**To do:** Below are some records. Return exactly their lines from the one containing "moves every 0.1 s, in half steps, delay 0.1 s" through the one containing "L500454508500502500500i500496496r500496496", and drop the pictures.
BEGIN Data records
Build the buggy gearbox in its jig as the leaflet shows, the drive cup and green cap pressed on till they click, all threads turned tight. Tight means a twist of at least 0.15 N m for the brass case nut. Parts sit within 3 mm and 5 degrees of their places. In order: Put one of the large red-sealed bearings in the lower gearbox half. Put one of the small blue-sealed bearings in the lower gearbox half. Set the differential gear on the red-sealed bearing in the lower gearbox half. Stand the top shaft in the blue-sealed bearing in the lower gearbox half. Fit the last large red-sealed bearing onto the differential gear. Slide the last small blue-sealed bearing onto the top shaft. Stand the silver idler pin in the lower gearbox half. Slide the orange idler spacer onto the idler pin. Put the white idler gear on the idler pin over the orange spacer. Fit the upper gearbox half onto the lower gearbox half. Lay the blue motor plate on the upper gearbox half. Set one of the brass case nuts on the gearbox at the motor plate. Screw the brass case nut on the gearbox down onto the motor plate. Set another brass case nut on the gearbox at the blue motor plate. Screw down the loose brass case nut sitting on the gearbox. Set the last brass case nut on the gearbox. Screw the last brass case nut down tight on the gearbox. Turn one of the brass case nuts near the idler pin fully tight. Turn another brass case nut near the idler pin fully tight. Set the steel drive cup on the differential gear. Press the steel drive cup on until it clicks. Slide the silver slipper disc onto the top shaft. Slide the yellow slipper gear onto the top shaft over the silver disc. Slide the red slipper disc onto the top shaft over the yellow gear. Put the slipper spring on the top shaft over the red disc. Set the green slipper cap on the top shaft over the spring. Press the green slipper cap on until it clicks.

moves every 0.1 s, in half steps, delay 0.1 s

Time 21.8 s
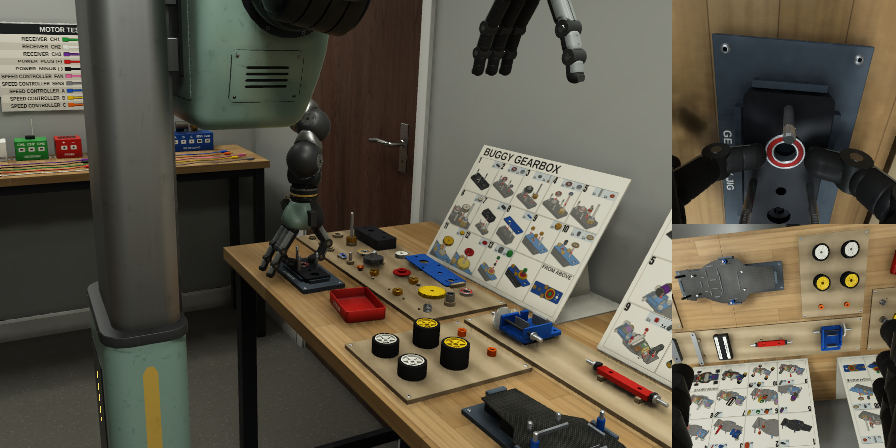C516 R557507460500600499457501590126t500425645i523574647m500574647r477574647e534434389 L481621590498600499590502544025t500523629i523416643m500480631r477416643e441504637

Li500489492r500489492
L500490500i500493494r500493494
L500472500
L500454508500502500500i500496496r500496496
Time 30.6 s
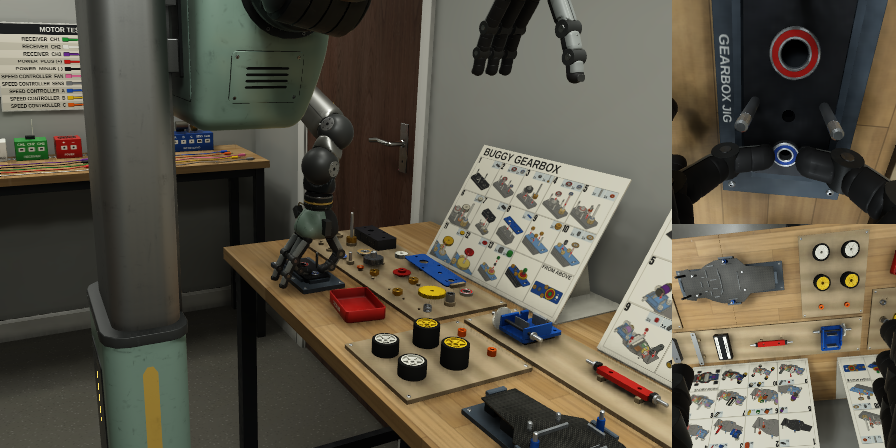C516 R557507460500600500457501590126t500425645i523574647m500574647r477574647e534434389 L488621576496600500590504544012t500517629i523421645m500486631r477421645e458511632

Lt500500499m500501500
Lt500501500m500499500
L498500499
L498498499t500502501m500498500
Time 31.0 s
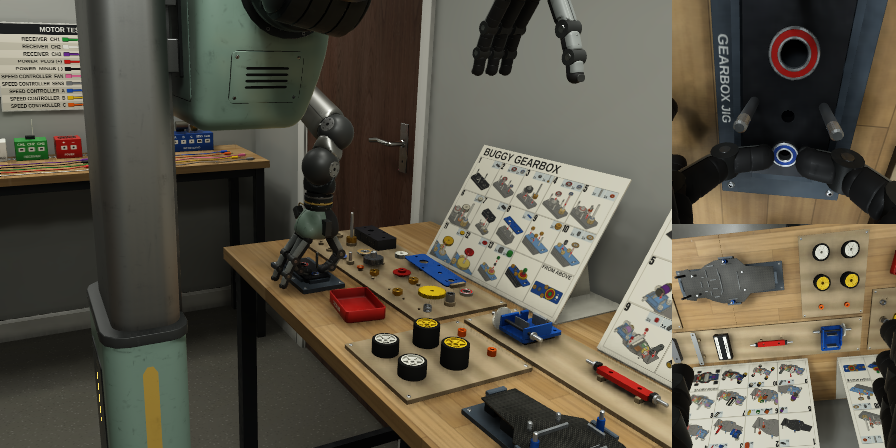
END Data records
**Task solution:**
moves every 0.1 s, in half steps, delay 0.1 s

Time 21.8 s
C516 R557507460500600499457501590126t500425645i523574647m500574647r477574647e534434389 L481621590498600499590502544025t500523629i523416643m500480631r477416643e441504637

Li500489492r500489492
L500490500i500493494r500493494
L500472500
L500454508500502500500i500496496r500496496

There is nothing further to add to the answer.